- Born: August 17, 1895 Tekonsha, Michigan
- Died: August 25, 1990 (aged 95) Lansing, Michigan
- Occupations: Photographer and aviator

= Talbert Abrams =

American photographer and aviator

Talbert "Ted" Abrams (August 17, 1895 - August 25, 1990) was an American photographer and aviator known as the "father of aerial photography".

==Early years==
Born in Tekonsha, Michigan, Abrams learned to fly at the Curtiss Aviation School while working as a mechanic for Curtiss. He was issued Fédération Aéronautique Internationale pilot's license number 282. The certificate was signed by Orville Wright.

He joined the US Marine Corps in 1917 and was assigned to the US Navy flying school at Pensacola. Following World War I, his squadron took photos of rebel activities on Haiti, and Abrams became interested in the potential of aerial photography.

==Career==
In 1920, he left the military, purchased a war-surplus Curtiss JN-4 and founded a small airline, ABC Airline (Always Be Careful!), but remained more interested in photographic work. On January 17, 1923, he married Leota Pearl Fry. The same year, he purchased a Standard J-1, fitted it with cameras, and founded the Abrams Aerial Survey Corporation (sold to Aerocon in 2003). Over the next few years, he formed the Abrams Instrument Corporation to develop better cameras and instruments for his work, and the Abrams Aircraft Corporation in 1937 to develop specially designed aircraft.

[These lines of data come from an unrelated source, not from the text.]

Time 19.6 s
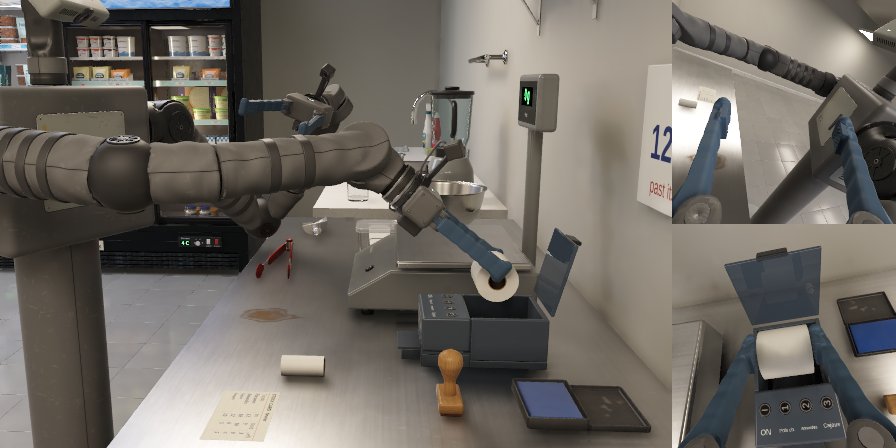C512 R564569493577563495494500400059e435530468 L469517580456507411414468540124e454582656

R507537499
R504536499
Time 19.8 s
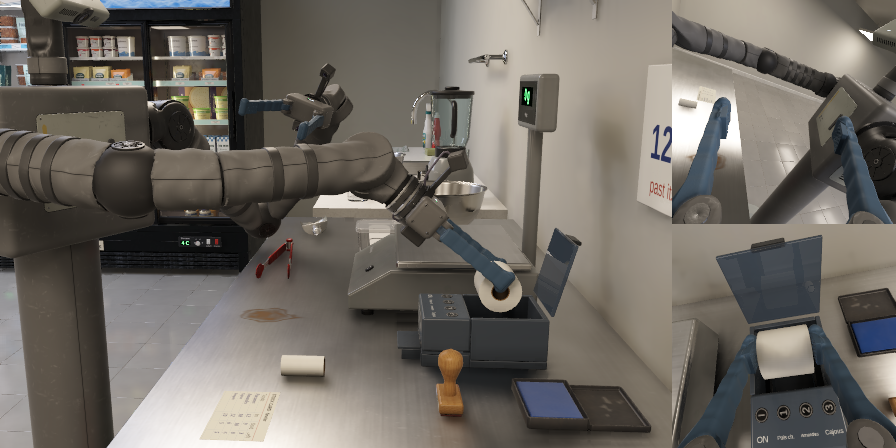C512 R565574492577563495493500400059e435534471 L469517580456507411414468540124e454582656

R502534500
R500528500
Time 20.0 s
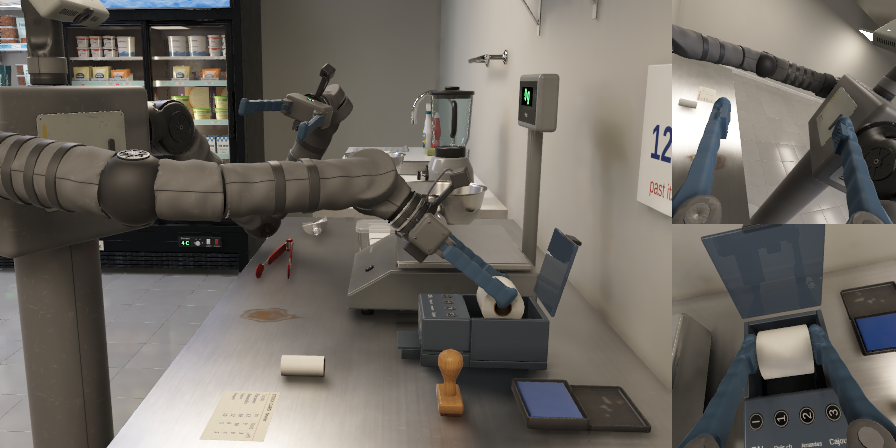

He got his first income from aerial photography when he took a photo of a racetrack from his biplane for a newspaper. Later he used stereo-plotters to make maps for highway design and construction projects. In 1937 he developed a novel form of aircraft called "The Explorer", which was the first aircraft designed exclusively for aerial photography.

During World War II, he founded the Abrams School of Aerial Surveying and Photo Interpretation to teach these skills to the US military, while his Instrument Corporation built reconnaissance cameras for aircraft.

In 1961, he sold the Abrams Instrument Corporation to Curtiss-Wright and went into semi-retirement.

In 1962 Abrams and his wife made a large donation to Michigan State University in order to fund the construction of a planetarium, which was then named in their honor.

He died in a nursing home in Lansing, Michigan on August 26, 1990, at the age of 95.

==Legacy==
Every year, the American Society for Photogrammetry and Remote Sensing (ASPRS) presents the Talbert Abrams Award to a person who makes an outstanding contribution to aerial photography and mapping. Mount Abrams in the Antarctic is named after him, as is the Abrams Planetarium at Michigan State University.

"For his participation in "Operation Deep Freeze" at the South Pole in the 1960s he became one of the few persons in the world to have a mountain named after him, besides being awarded the Antarctic Service Medal."